После завтрака Марк пошел в свою мастерскую-теплицу. На душе у него было неприятно и тяжело. Ах, какой же он негодяй, он почти не думал о ней все это время! Он вытащил из кармана письмо и, нахмуря лоб, старался как мог на нем сосредоточиться. Почему он почти ничего не чувствовал? Да что это с ним в самом деле? Как можно быть таким ничтожеством, чтобы не думать о ней день и ночь? В унынии он долго стоял посреди темной теплицы с письмом в руках, окруженный фигурками своих зверей и птиц.
Потом выбрался оттуда потихоньку и никем не замеченный спустился к реке. Все-таки приятный звук — это ласковое, настойчивое журчание текущей воды; приятно сидеть на камне тихо-тихо и выжидать, чтобы вокруг случались разные вещи. Так человек растворяется в окружающем, становится ветками, и камнями, и водой, и птицами, и этим небом… И уже не чувствуешь себя таким негодяем. Горди никогда не понимал, почему ему не нравится удить рыбу; а что хорошего, когда одно живое существо ловит другое, вместо того чтобы им рассматривать и понимать друг друга? Сколько ни глядишь в воду, или в траву, или на папоротник, никогда не прискучит: все что-нибудь новое, необычное.

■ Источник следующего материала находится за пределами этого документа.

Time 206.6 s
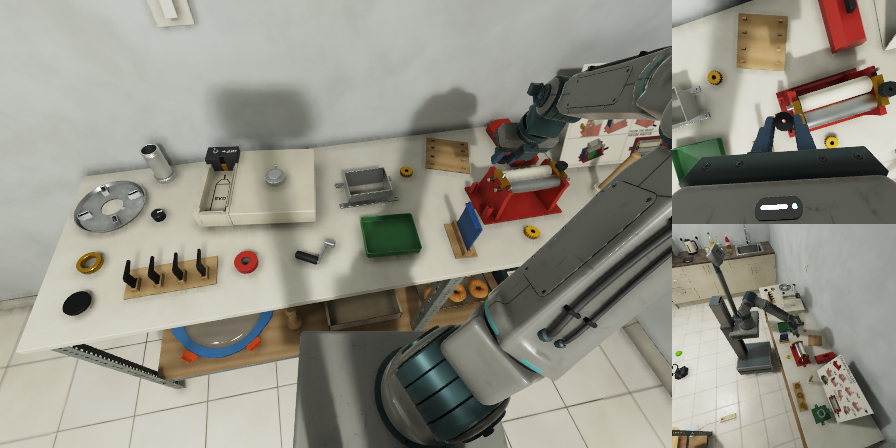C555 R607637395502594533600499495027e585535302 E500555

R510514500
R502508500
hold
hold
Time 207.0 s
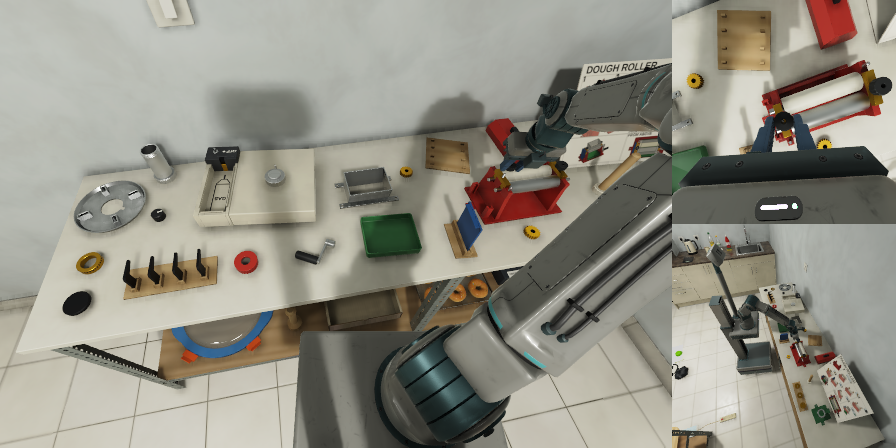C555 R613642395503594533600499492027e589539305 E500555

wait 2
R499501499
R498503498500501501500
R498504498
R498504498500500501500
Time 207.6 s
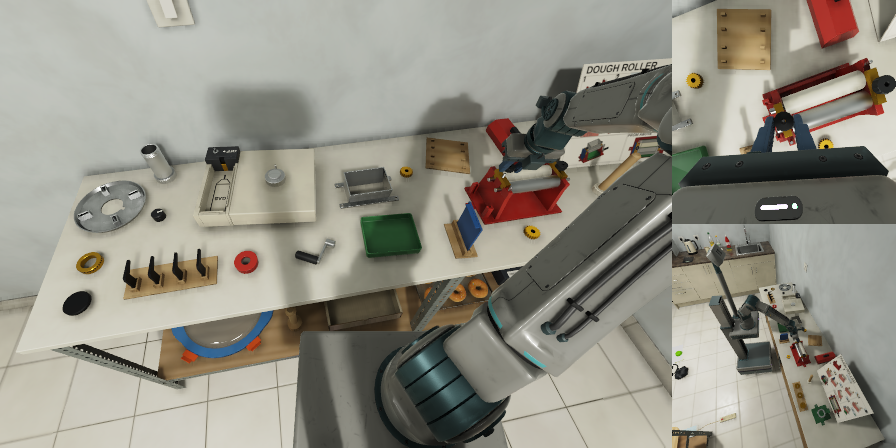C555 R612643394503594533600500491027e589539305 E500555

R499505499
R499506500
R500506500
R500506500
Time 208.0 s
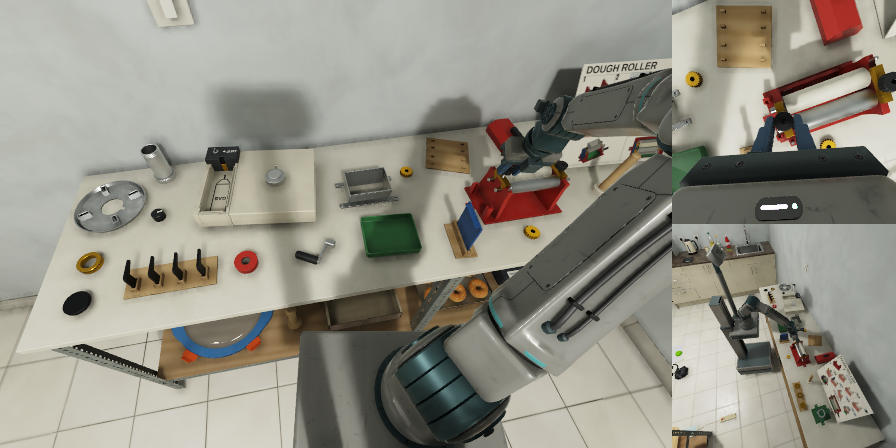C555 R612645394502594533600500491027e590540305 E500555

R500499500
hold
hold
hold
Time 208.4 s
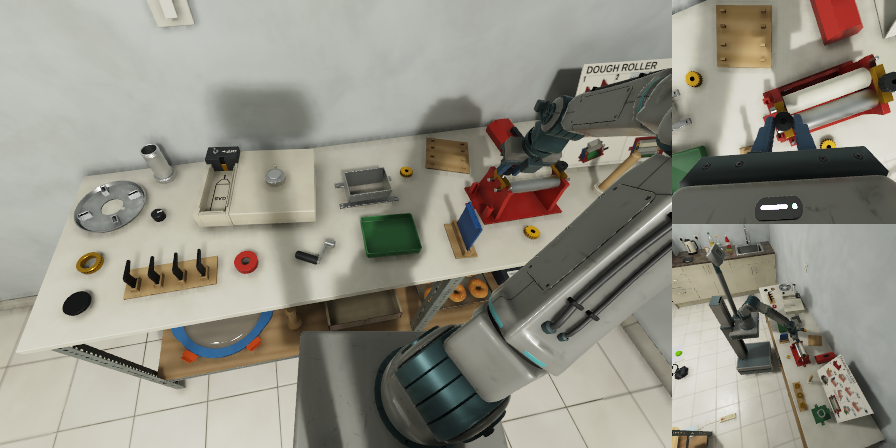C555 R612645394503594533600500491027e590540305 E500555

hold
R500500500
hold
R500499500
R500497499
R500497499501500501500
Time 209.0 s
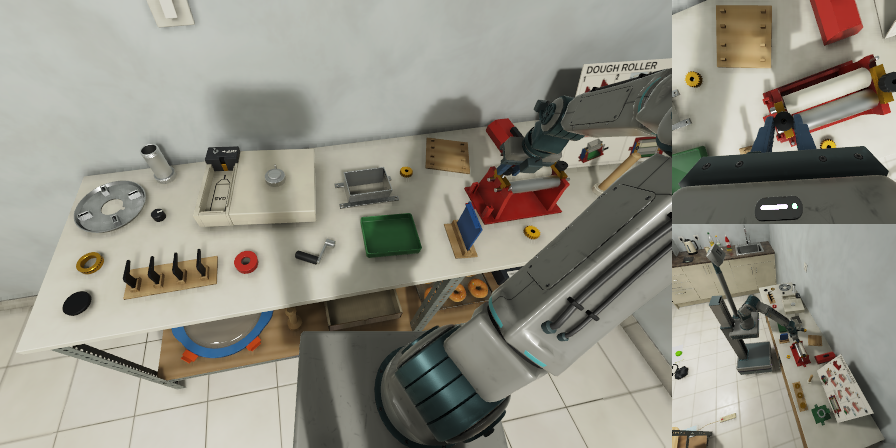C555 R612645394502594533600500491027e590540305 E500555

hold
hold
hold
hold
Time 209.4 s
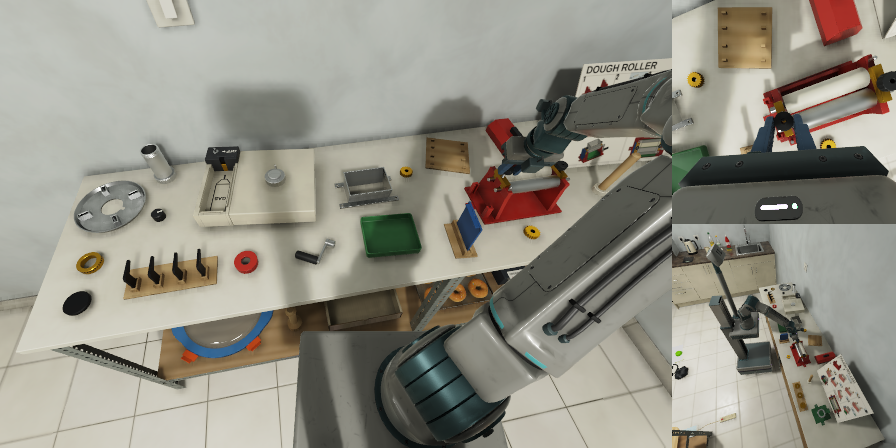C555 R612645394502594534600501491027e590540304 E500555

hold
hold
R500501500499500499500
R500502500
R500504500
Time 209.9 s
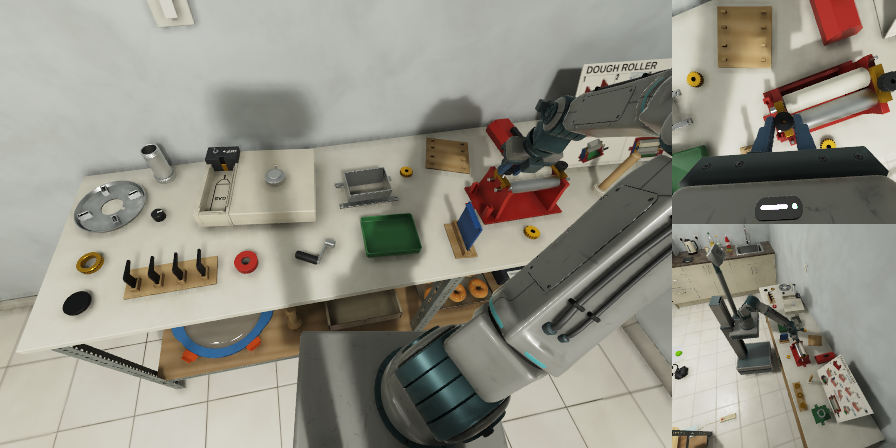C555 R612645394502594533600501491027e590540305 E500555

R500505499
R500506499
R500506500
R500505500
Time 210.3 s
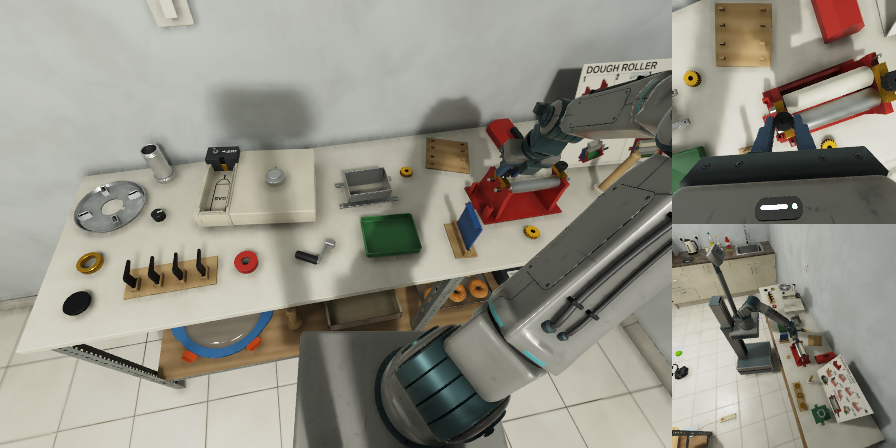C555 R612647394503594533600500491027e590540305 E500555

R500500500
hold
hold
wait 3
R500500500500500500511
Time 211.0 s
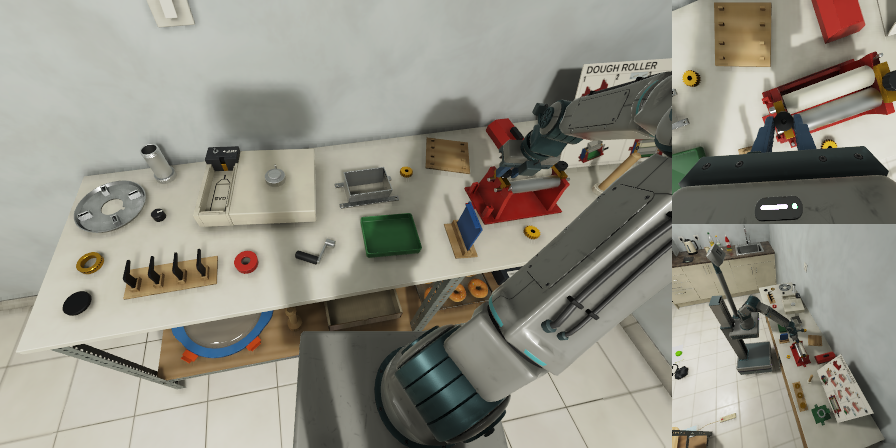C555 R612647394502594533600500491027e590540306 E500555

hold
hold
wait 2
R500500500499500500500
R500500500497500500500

И в тебе самом тоже: если сидеть смирно и внимательнее присмотреться, то страшно интересно все то, что происходит у тебя в душе.

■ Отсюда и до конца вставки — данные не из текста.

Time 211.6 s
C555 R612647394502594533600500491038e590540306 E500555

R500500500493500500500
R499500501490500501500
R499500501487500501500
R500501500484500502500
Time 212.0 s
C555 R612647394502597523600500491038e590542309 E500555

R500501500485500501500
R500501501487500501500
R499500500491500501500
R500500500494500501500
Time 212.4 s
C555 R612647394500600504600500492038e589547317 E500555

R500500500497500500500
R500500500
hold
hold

Пошел дождик, тихонько шурша по листьям, но Марку все еще по-мальчишечьи нравилось мокнуть под дождем, и он не сдвинулся со своего камня. Некоторые люди видят фей в чаще леса или в воде, по крайней мере так они говорят. Но ему этого вовсе не хотелось. Вот что в самом деле интересно, так это замечать, как на свете нет ничего одинакового, различать всюду своеобразие; пока не почувствуешь этого — ничего не нарисуешь и не вылепишь. Восхитительно видеть, как твои создания принимают присущие им обличья как бы сами по себе, независимо от твоей воли. Но только этим летом у него ничего не получается, ни на бумаге, ни в глине.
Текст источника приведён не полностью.